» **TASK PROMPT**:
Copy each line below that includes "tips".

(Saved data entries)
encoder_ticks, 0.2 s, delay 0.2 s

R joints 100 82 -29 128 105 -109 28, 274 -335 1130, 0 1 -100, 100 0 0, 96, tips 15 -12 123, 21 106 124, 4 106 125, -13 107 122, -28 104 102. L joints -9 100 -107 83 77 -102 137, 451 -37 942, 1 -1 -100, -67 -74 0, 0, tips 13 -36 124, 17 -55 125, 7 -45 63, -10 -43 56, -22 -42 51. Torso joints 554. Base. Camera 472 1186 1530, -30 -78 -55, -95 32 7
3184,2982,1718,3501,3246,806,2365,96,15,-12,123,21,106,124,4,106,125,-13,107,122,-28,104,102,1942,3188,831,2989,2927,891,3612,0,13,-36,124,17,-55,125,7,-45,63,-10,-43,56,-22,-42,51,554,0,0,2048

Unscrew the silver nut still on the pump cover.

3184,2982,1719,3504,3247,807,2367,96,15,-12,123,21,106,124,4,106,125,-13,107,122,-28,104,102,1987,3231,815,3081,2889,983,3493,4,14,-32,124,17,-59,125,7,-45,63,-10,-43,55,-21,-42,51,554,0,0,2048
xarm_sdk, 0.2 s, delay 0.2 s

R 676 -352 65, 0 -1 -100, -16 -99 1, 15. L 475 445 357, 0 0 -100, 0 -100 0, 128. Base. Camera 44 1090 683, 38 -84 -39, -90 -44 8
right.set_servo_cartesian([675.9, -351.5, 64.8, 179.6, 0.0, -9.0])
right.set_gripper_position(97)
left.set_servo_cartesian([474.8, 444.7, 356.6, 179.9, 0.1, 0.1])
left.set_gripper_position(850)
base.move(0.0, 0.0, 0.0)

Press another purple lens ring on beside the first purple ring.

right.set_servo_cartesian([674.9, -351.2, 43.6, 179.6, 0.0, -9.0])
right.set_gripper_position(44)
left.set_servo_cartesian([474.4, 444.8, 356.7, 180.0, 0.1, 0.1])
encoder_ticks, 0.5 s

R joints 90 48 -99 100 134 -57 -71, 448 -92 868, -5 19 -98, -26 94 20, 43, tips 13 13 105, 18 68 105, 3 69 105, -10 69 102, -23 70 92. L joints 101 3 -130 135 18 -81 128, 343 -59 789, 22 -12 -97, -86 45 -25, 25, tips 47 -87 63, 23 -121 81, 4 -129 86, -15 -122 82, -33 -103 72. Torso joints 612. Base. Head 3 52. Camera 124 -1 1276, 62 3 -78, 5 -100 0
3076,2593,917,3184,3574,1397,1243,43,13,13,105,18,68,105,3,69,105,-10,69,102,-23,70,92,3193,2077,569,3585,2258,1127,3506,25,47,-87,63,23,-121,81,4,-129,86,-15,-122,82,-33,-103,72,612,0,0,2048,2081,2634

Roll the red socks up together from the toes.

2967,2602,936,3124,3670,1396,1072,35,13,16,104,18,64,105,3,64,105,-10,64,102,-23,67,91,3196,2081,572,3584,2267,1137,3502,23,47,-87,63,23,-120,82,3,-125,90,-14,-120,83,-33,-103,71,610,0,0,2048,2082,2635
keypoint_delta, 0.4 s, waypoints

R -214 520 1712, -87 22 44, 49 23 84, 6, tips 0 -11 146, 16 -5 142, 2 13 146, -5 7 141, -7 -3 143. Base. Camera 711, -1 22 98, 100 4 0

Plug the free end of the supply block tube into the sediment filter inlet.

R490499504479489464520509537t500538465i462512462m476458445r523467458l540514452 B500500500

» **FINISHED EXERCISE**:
R joints 100 82 -29 128 105 -109 28, 274 -335 1130, 0 1 -100, 100 0 0, 96, tips 15 -12 123, 21 106 124, 4 106 125, -13 107 122, -28 104 102. L joints -9 100 -107 83 77 -102 137, 451 -37 942, 1 -1 -100, -67 -74 0, 0, tips 13 -36 124, 17 -55 125, 7 -45 63, -10 -43 56, -22 -42 51. Torso joints 554. Base. Camera 472 1186 1530, -30 -78 -55, -95 32 7
R joints 90 48 -99 100 134 -57 -71, 448 -92 868, -5 19 -98, -26 94 20, 43, tips 13 13 105, 18 68 105, 3 69 105, -10 69 102, -23 70 92. L joints 101 3 -130 135 18 -81 128, 343 -59 789, 22 -12 -97, -86 45 -25, 25, tips 47 -87 63, 23 -121 81, 4 -129 86, -15 -122 82, -33 -103 72. Torso joints 612. Base. Head 3 52. Camera 124 -1 1276, 62 3 -78, 5 -100 0
R -214 520 1712, -87 22 44, 49 23 84, 6, tips 0 -11 146, 16 -5 142, 2 13 146, -5 7 141, -7 -3 143. Base. Camera 711, -1 22 98, 100 4 0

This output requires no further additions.